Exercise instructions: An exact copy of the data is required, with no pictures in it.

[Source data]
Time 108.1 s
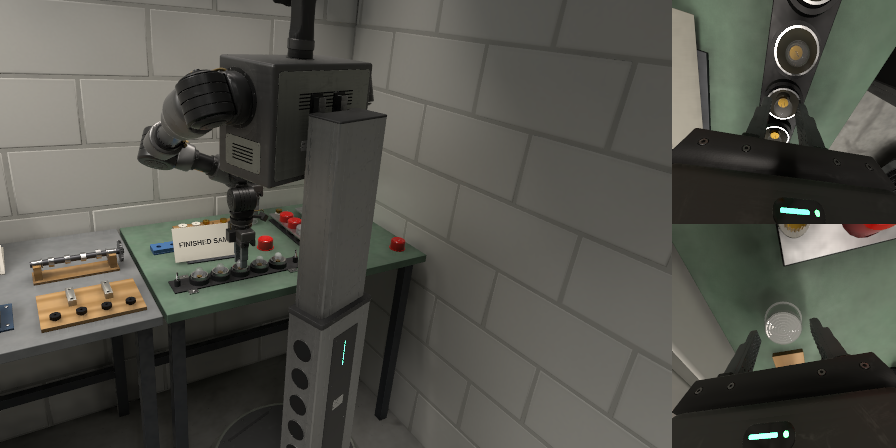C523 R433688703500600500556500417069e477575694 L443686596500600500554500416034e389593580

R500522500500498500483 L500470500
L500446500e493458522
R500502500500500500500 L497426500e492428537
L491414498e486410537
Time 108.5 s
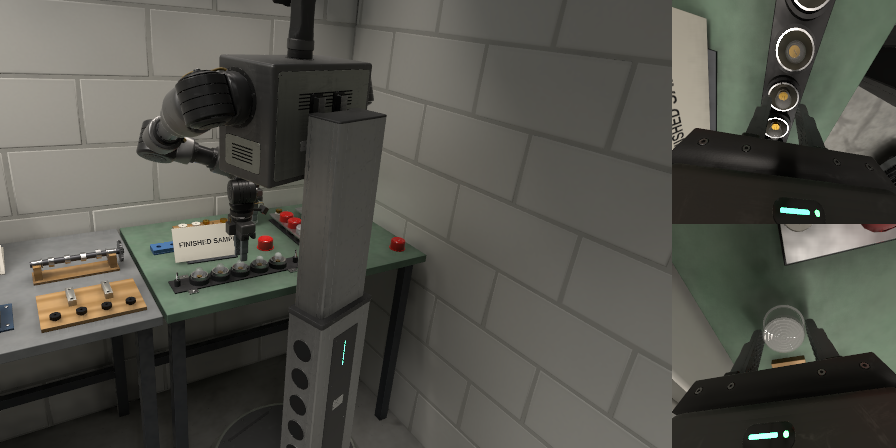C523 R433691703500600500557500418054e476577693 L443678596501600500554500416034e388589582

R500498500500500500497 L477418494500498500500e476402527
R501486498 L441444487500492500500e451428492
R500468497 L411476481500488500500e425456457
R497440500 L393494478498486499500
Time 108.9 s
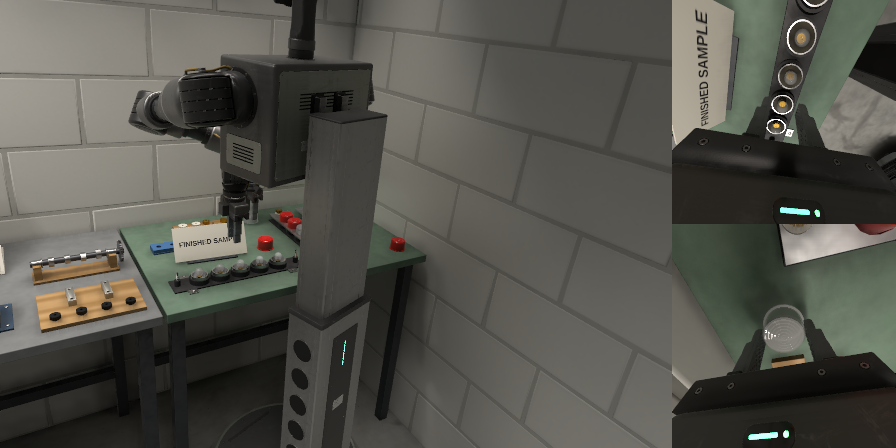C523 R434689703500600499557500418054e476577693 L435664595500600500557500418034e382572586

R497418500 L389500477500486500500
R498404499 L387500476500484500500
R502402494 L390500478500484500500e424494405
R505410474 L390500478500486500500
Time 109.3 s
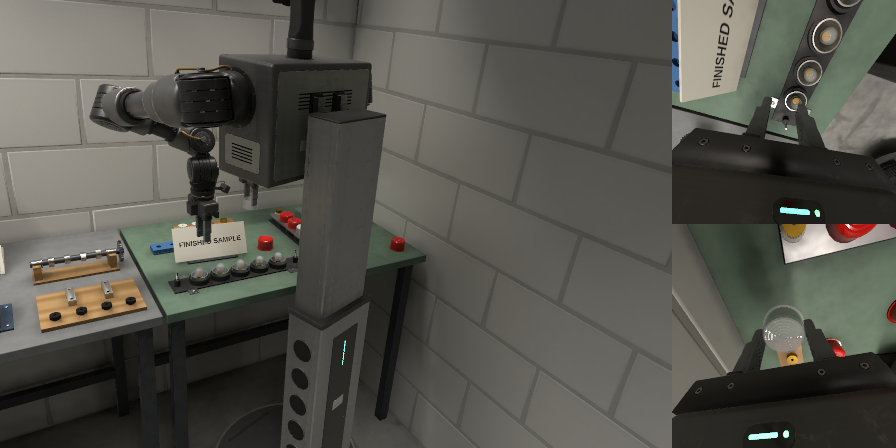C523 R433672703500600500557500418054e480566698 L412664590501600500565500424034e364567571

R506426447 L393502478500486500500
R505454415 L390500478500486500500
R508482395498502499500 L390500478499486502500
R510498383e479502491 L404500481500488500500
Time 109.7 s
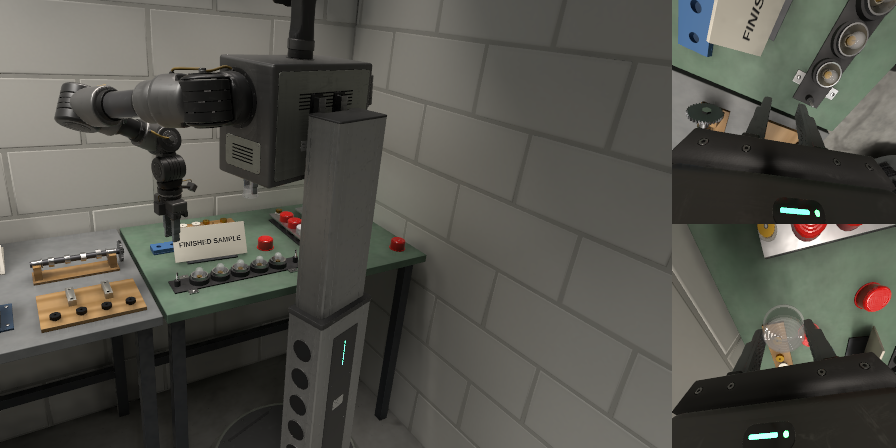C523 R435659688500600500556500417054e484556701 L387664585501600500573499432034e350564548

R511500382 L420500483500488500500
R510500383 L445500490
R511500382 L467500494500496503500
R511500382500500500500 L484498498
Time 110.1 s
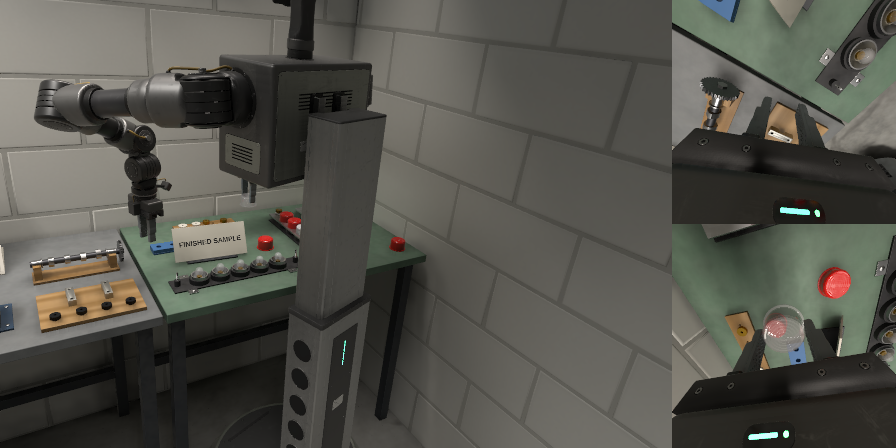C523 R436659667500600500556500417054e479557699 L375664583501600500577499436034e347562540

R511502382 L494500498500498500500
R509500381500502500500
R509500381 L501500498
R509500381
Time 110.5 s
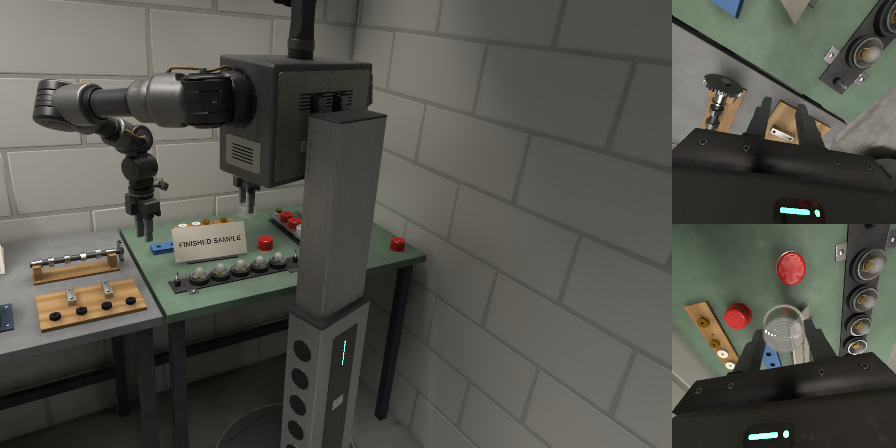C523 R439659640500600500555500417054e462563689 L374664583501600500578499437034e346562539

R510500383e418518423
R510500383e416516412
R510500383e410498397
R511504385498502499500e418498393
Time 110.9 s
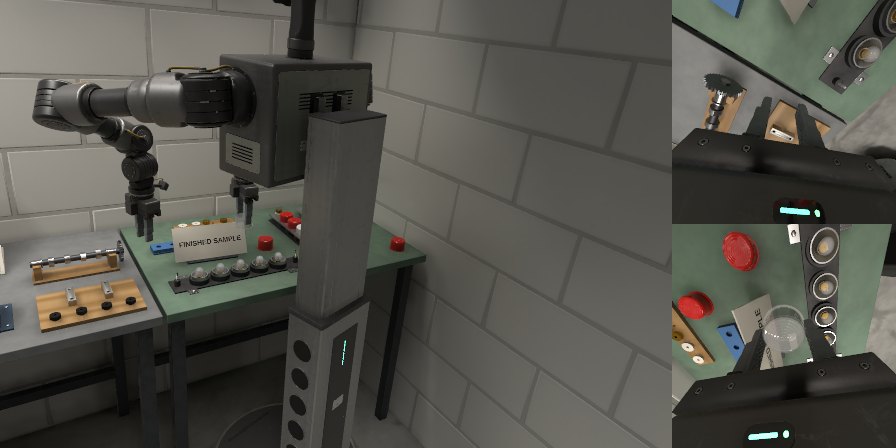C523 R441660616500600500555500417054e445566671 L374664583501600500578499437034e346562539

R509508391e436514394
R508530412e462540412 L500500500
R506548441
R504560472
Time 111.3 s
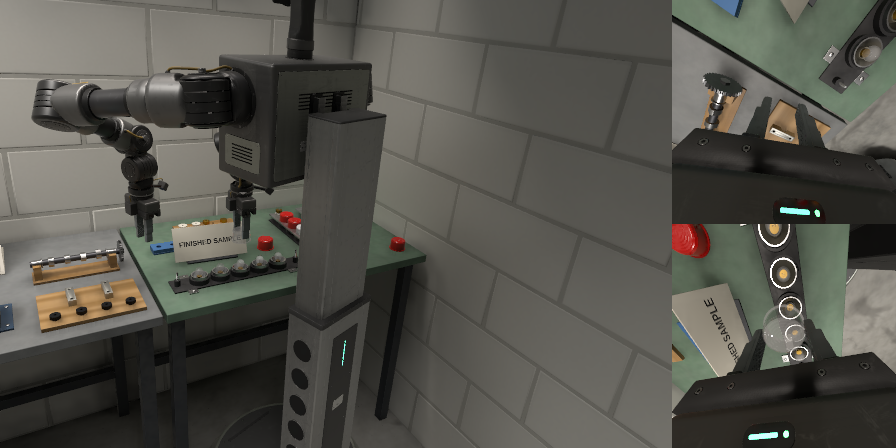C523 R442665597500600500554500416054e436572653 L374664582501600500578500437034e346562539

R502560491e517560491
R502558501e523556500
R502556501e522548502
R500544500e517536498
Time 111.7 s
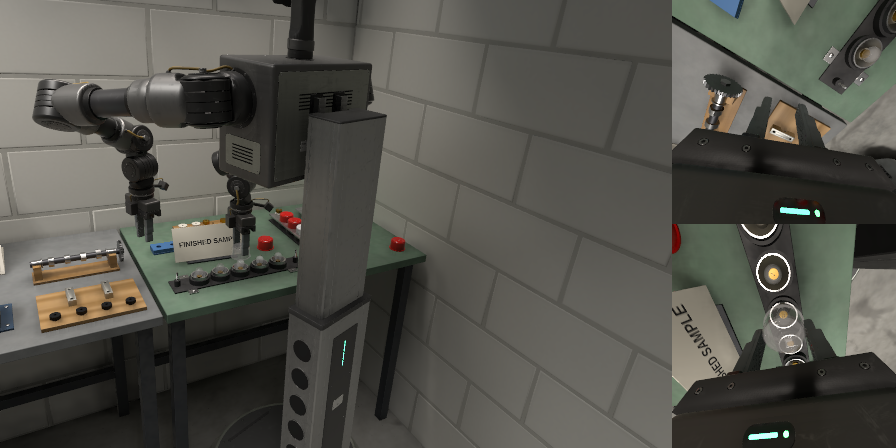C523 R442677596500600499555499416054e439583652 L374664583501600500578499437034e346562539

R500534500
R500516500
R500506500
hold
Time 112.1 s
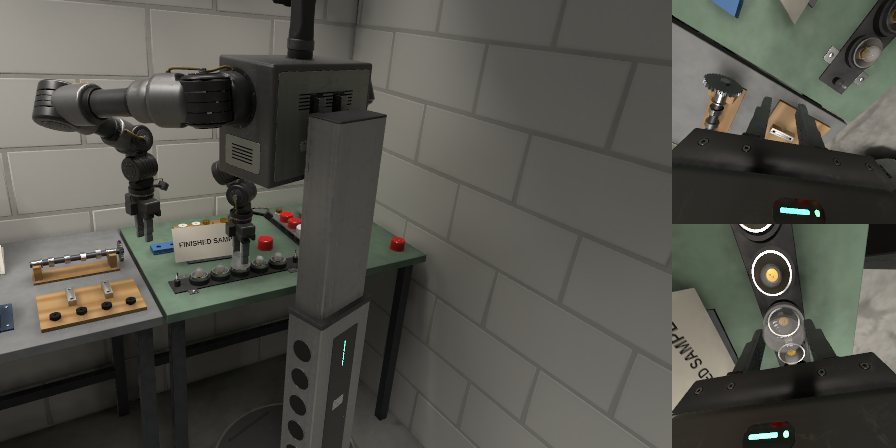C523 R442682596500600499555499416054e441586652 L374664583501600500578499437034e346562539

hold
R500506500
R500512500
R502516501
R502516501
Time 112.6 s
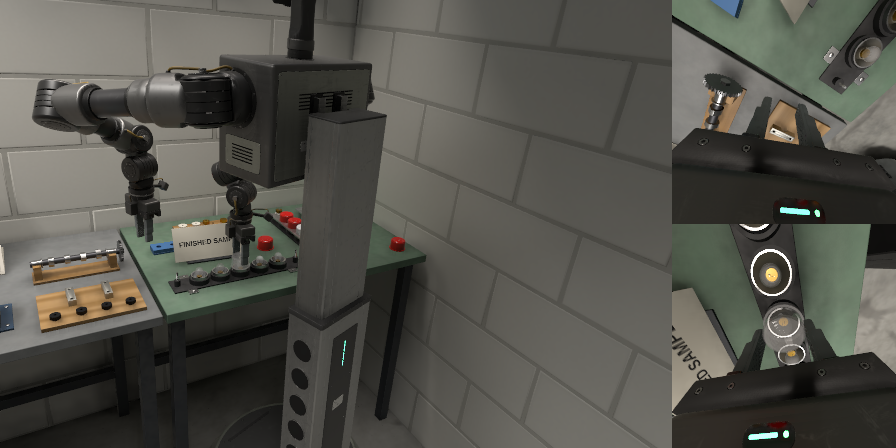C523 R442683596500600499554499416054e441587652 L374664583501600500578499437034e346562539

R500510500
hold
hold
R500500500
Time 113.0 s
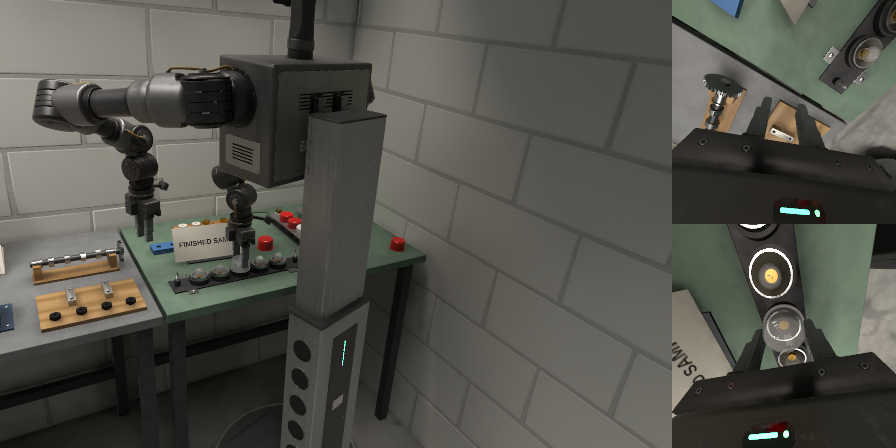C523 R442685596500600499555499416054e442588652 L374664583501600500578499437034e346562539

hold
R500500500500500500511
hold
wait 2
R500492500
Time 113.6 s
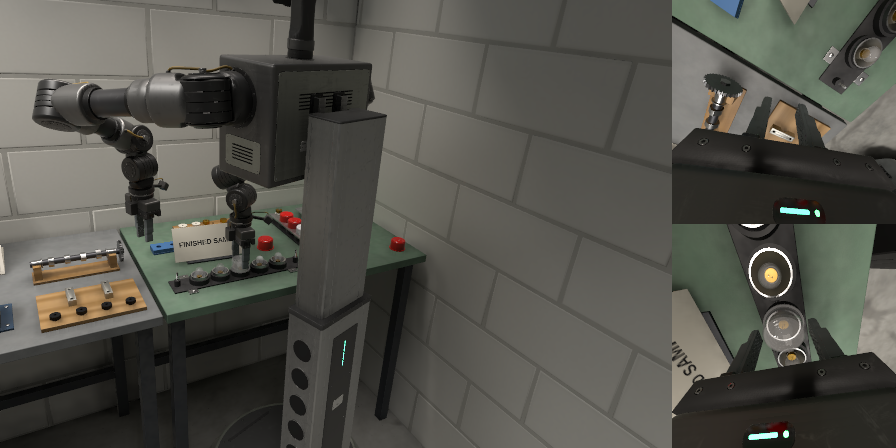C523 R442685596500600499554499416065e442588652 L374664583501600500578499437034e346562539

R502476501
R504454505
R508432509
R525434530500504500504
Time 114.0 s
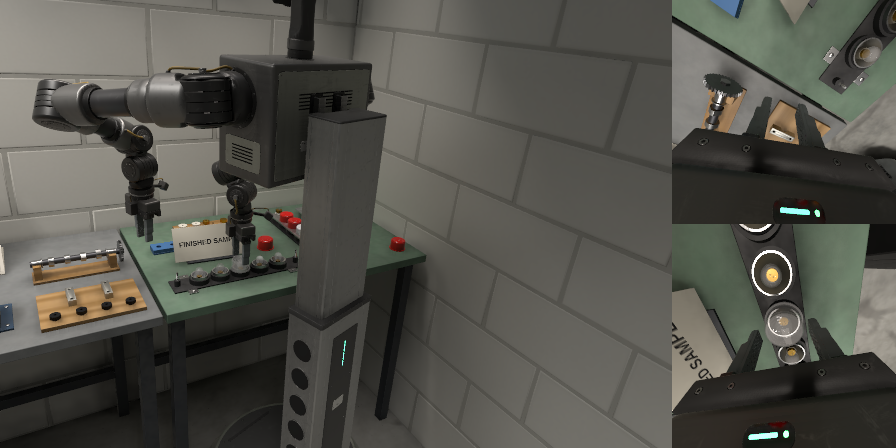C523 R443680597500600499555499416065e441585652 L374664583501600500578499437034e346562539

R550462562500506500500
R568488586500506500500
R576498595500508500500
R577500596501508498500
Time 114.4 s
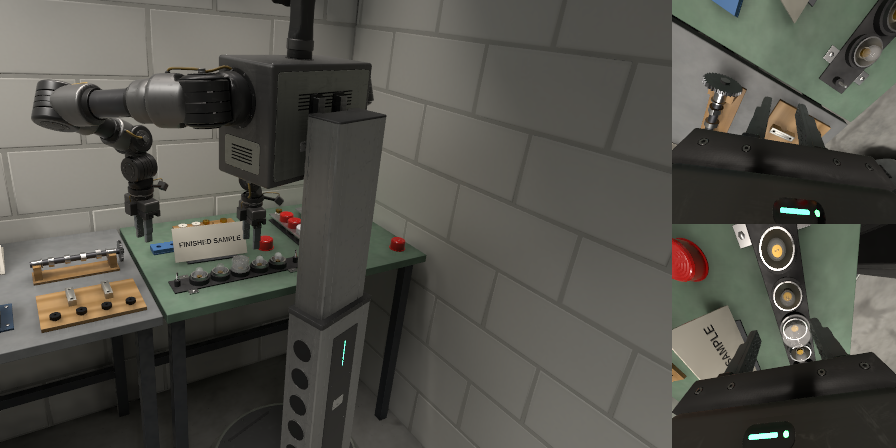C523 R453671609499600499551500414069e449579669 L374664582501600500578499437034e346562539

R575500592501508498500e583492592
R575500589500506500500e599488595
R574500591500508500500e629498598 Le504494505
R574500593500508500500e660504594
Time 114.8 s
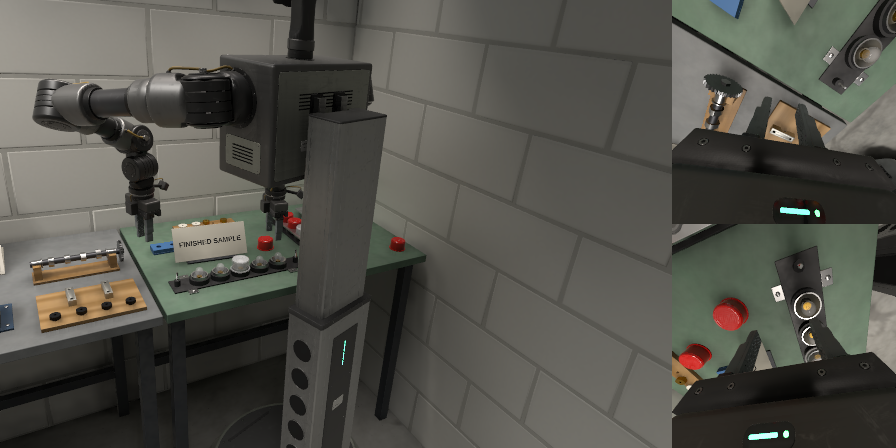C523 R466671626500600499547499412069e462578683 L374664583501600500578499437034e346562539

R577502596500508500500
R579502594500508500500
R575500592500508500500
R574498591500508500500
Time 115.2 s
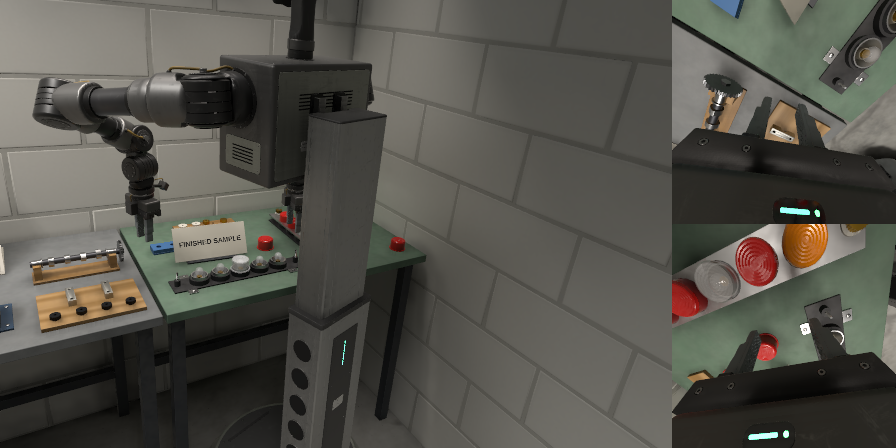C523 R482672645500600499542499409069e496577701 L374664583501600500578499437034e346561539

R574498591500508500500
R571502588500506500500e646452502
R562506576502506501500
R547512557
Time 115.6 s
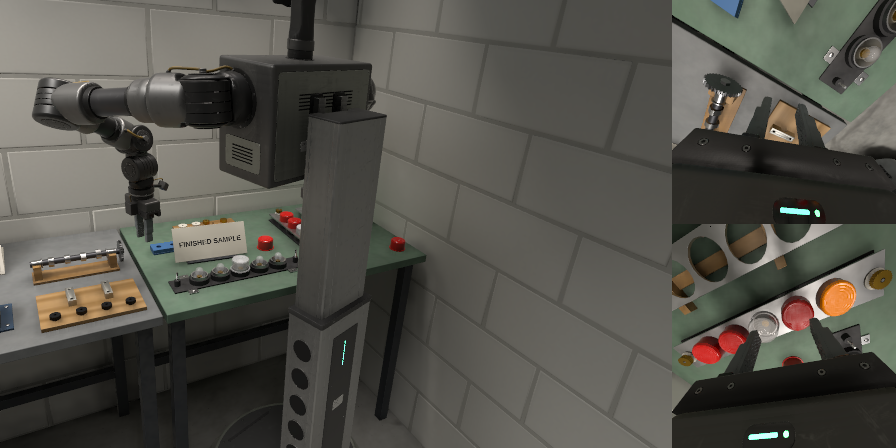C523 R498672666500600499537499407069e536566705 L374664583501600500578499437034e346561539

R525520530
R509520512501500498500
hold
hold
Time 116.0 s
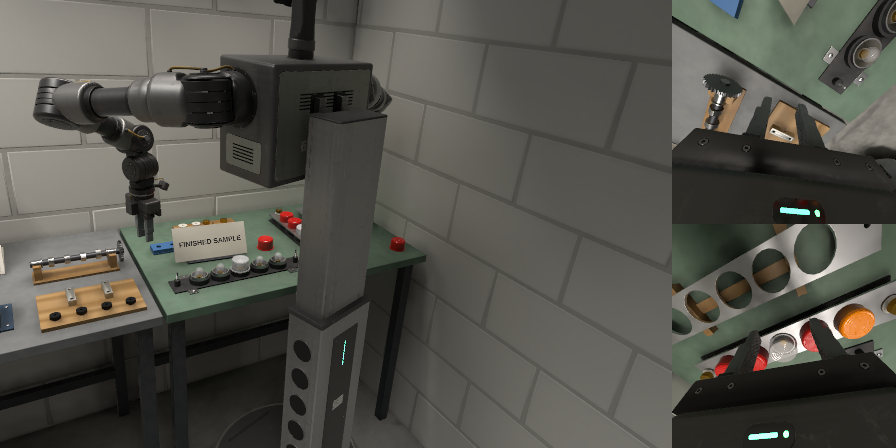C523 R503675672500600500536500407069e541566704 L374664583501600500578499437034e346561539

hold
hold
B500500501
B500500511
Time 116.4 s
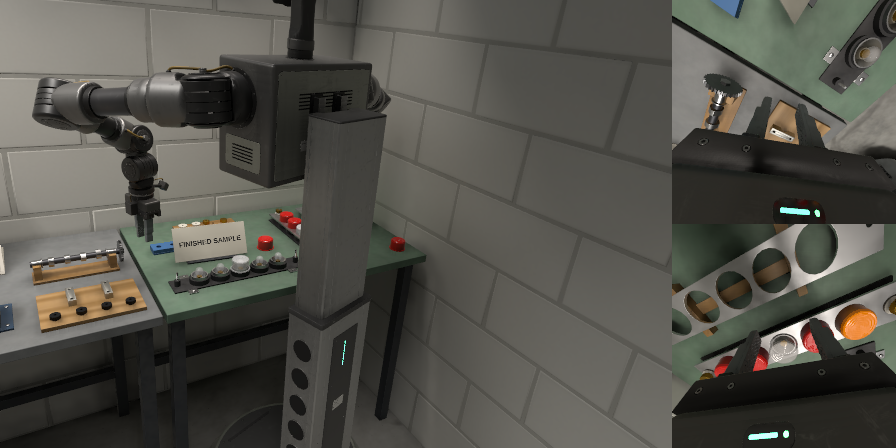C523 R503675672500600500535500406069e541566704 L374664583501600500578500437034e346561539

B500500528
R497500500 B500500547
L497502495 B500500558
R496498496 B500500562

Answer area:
Time 108.1 s
C523 R433688703500600500556500417069e477575694 L443686596500600500554500416034e389593580

R500522500500498500483 L500470500
L500446500e493458522
R500502500500500500500 L497426500e492428537
L491414498e486410537
Time 108.5 s
C523 R433691703500600500557500418054e476577693 L443678596501600500554500416034e388589582

R500498500500500500497 L477418494500498500500e476402527
R501486498 L441444487500492500500e451428492
R500468497 L411476481500488500500e425456457
R497440500 L393494478498486499500
Time 108.9 s
C523 R434689703500600499557500418054e476577693 L435664595500600500557500418034e382572586

R497418500 L389500477500486500500
R498404499 L387500476500484500500
R502402494 L390500478500484500500e424494405
R505410474 L390500478500486500500
Time 109.3 s
C523 R433672703500600500557500418054e480566698 L412664590501600500565500424034e364567571

R506426447 L393502478500486500500
R505454415 L390500478500486500500
R508482395498502499500 L390500478499486502500
R510498383e479502491 L404500481500488500500
Time 109.7 s
C523 R435659688500600500556500417054e484556701 L387664585501600500573499432034e350564548

R511500382 L420500483500488500500
R510500383 L445500490
R511500382 L467500494500496503500
R511500382500500500500 L484498498
Time 110.1 s
C523 R436659667500600500556500417054e479557699 L375664583501600500577499436034e347562540

R511502382 L494500498500498500500
R509500381500502500500
R509500381 L501500498
R509500381
Time 110.5 s
C523 R439659640500600500555500417054e462563689 L374664583501600500578499437034e346562539

R510500383e418518423
R510500383e416516412
R510500383e410498397
R511504385498502499500e418498393
Time 110.9 s
C523 R441660616500600500555500417054e445566671 L374664583501600500578499437034e346562539

R509508391e436514394
R508530412e462540412 L500500500
R506548441
R504560472
Time 111.3 s
C523 R442665597500600500554500416054e436572653 L374664582501600500578500437034e346562539

R502560491e517560491
R502558501e523556500
R502556501e522548502
R500544500e517536498
Time 111.7 s
C523 R442677596500600499555499416054e439583652 L374664583501600500578499437034e346562539

R500534500
R500516500
R500506500
hold
Time 112.1 s
C523 R442682596500600499555499416054e441586652 L374664583501600500578499437034e346562539

hold
R500506500
R500512500
R502516501
R502516501
Time 112.6 s
C523 R442683596500600499554499416054e441587652 L374664583501600500578499437034e346562539

R500510500
hold
hold
R500500500
Time 113.0 s
C523 R442685596500600499555499416054e442588652 L374664583501600500578499437034e346562539

hold
R500500500500500500511
hold
wait 2
R500492500
Time 113.6 s
C523 R442685596500600499554499416065e442588652 L374664583501600500578499437034e346562539

R502476501
R504454505
R508432509
R525434530500504500504
Time 114.0 s
C523 R443680597500600499555499416065e441585652 L374664583501600500578499437034e346562539

R550462562500506500500
R568488586500506500500
R576498595500508500500
R577500596501508498500
Time 114.4 s
C523 R453671609499600499551500414069e449579669 L374664582501600500578499437034e346562539

R575500592501508498500e583492592
R575500589500506500500e599488595
R574500591500508500500e629498598 Le504494505
R574500593500508500500e660504594
Time 114.8 s
C523 R466671626500600499547499412069e462578683 L374664583501600500578499437034e346562539

R577502596500508500500
R579502594500508500500
R575500592500508500500
R574498591500508500500
Time 115.2 s
C523 R482672645500600499542499409069e496577701 L374664583501600500578499437034e346561539

R574498591500508500500
R571502588500506500500e646452502
R562506576502506501500
R547512557
Time 115.6 s
C523 R498672666500600499537499407069e536566705 L374664583501600500578499437034e346561539

R525520530
R509520512501500498500
hold
hold
Time 116.0 s
C523 R503675672500600500536500407069e541566704 L374664583501600500578499437034e346561539

hold
hold
B500500501
B500500511
Time 116.4 s
C523 R503675672500600500535500406069e541566704 L374664583501600500578500437034e346561539

B500500528
R497500500 B500500547
L497502495 B500500558
R496498496 B500500562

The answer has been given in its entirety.